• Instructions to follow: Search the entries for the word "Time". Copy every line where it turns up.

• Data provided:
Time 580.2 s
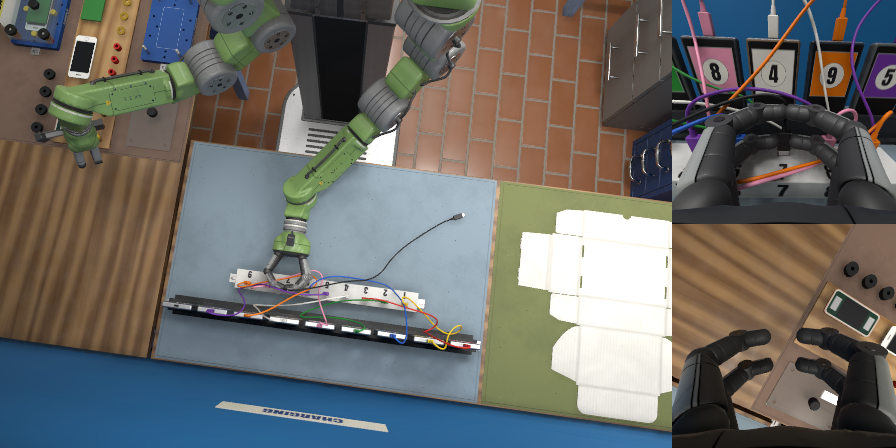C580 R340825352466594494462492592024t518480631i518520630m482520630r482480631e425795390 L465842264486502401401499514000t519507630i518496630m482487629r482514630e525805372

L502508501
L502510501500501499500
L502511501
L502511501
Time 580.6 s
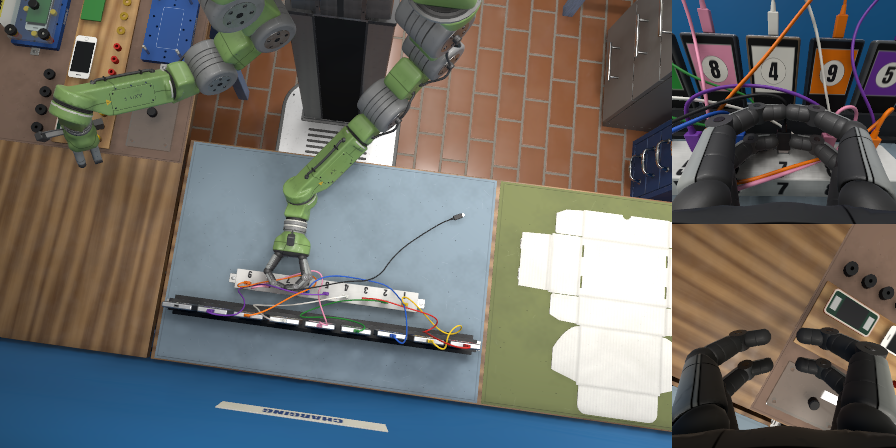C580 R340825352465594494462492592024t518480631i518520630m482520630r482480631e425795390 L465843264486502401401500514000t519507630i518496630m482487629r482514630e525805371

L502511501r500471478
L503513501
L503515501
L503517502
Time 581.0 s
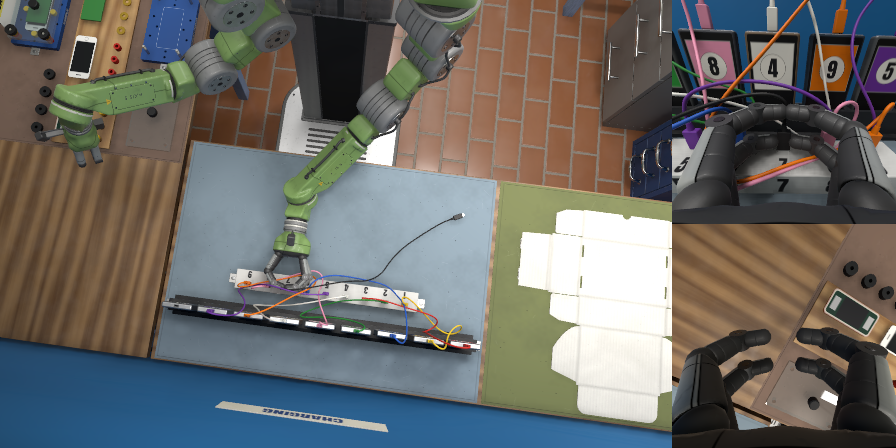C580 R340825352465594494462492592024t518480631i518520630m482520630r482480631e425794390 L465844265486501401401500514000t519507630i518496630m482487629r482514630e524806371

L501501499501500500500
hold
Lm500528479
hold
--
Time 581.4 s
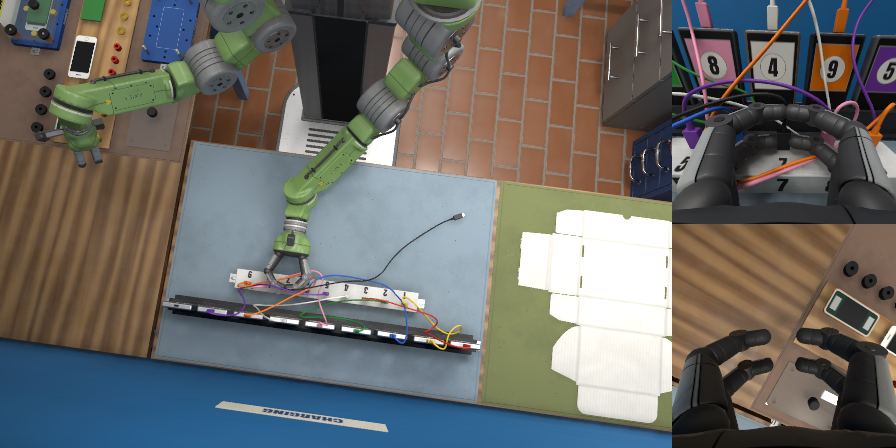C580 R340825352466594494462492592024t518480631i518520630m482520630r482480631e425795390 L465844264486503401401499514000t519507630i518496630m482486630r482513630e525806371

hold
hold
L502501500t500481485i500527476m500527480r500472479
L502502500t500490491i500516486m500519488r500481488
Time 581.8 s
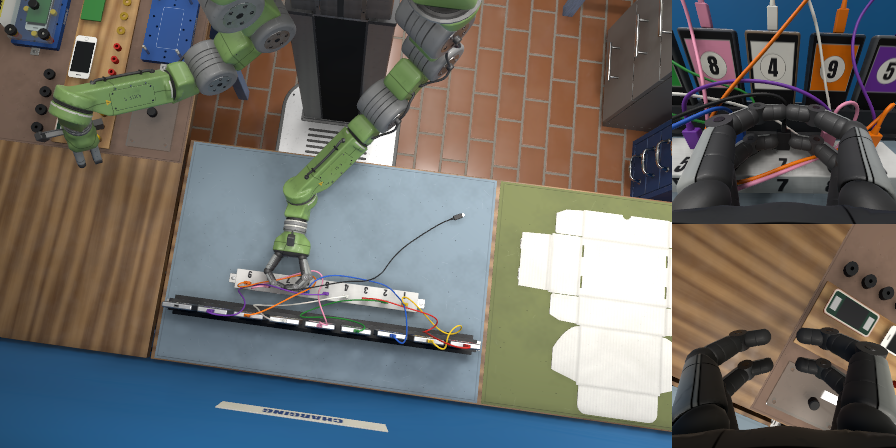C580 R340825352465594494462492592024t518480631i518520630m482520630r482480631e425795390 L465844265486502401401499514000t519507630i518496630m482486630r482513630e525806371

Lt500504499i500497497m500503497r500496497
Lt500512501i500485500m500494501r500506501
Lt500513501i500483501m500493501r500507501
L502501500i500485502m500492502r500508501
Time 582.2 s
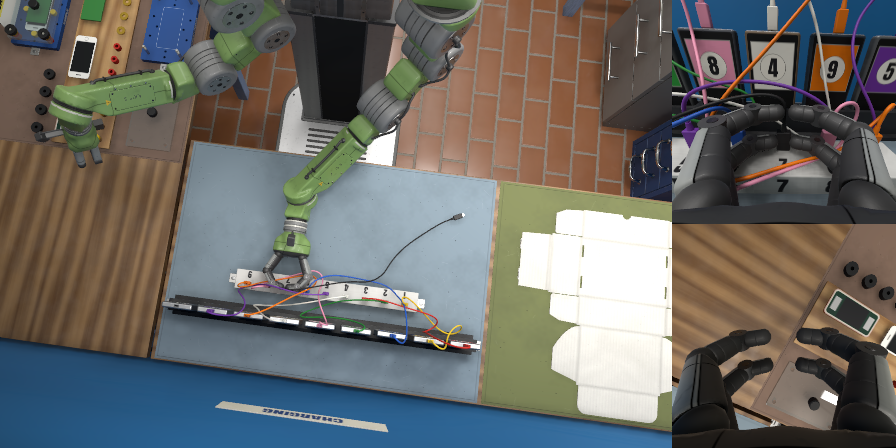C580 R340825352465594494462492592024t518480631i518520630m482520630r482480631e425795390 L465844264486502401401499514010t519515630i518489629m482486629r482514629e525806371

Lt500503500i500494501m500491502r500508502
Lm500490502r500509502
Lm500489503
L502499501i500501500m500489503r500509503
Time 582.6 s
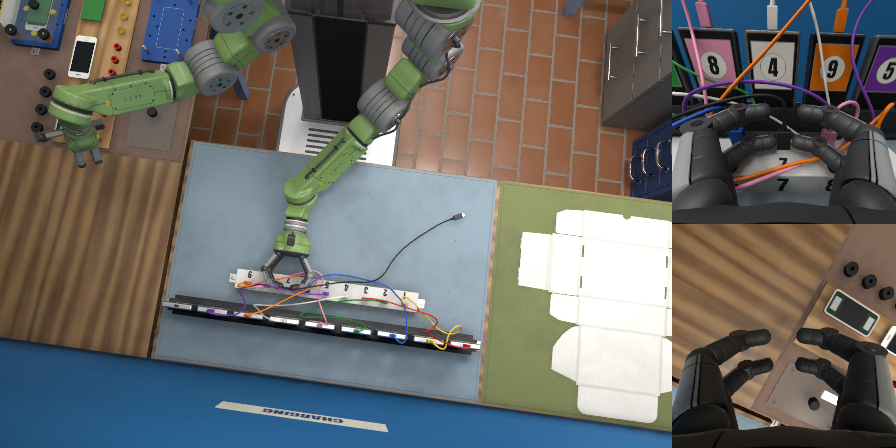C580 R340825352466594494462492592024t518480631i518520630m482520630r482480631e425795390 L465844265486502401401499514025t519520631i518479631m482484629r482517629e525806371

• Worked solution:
Time 580.2 s
Time 580.6 s
Time 581.0 s
Time 581.4 s
Time 581.8 s
Time 582.2 s
Time 582.6 s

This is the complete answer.